Once a group is defined, the dispatch center can send a message to everyone in the group. And the system is two-way. Members of the group text back and everyone in the group can read the texts.

As more people participate in public sign-up or download the app, it could be possible to send community messages to everyone in a given town. For instance, Manti City could have the Sheriff's Office send out a message about a boil order for drinking water or even a reminder about the schedule for the Fourth of July celebration.

“That's really the carrot to get city governments on board,” Albee says.

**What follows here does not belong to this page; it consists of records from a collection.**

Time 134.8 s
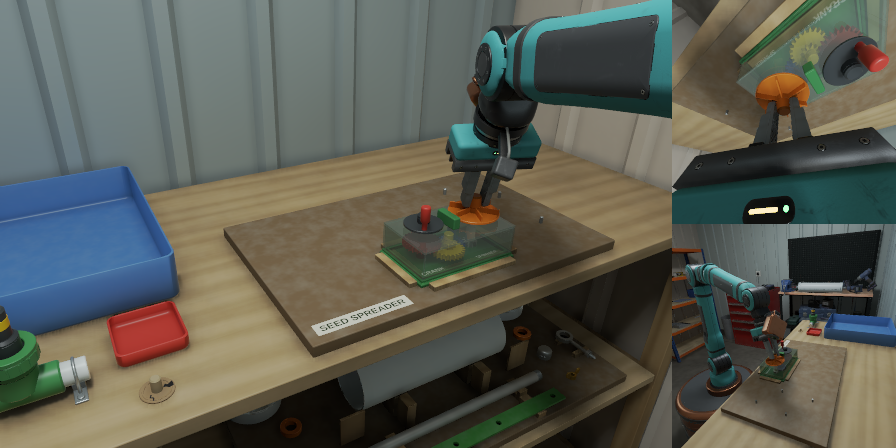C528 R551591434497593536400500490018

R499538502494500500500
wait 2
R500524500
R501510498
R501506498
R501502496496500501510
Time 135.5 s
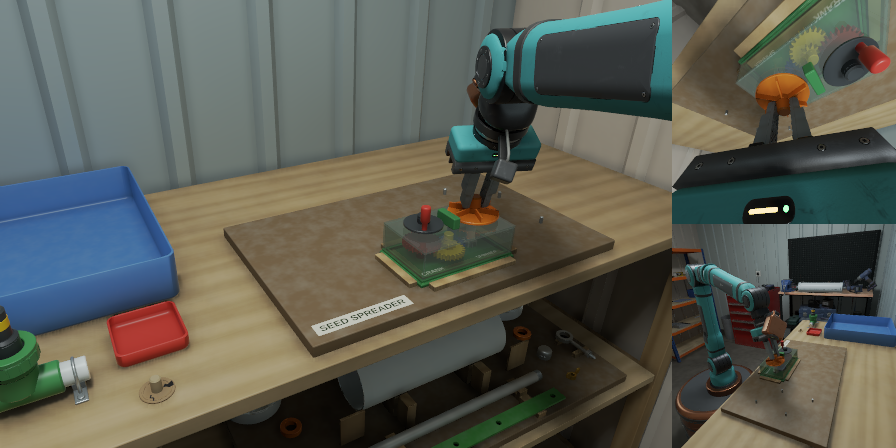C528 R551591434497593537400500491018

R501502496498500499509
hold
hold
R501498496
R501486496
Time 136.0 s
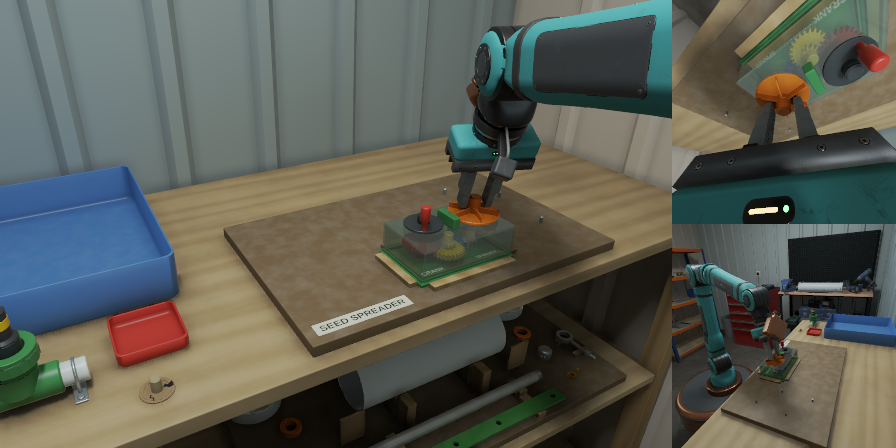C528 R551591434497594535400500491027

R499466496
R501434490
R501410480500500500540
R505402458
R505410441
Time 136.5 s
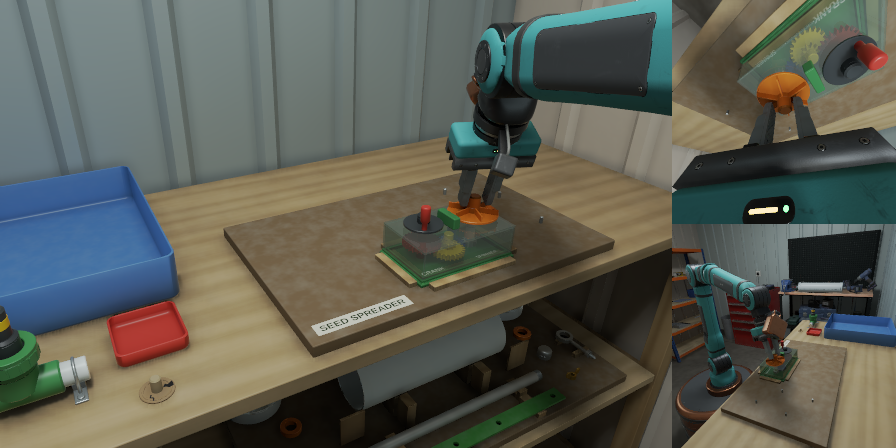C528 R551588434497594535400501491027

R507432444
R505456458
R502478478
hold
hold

Although citizens need to sign up or download the app to get all the messages and alerts, AlertSense also gives the Sheriff's Office the capability, in more serious situations, to reach everybody, whether they sign up or not.

With AlertSense, the dispatch center can define a geographic area and send a geo-targeted emergency telephone call to every landline in the area. The call is a recorded message informing people about a dangerous situation.

The Sheriff's Office actually made such a call about a month ago to about 300 households and businesses in Mt. Pleasant after a mountain lion was spotted in the city.

Finally, if a situation is serious enough, the AlertSense system enables the Sheriff's Office to send out an IPAWS message to cell phones within designated geographic parameters.

“You reach every cell phone that's hitting a tower in a specific area,” Albee says. “We pick the towers and location.”

In an emergency, the Sheriff's Office will still use its Twitter account, Facebook page, the radio and, as needed, the national Emergency Alert System (EAS), which sends information out on radio and television, Albee says.

But AlertSense is an important additional tool for getting information out, quickly and directly, to the people most affected by an emergency situation.

“Public information is really the crux of why we have it,” he says.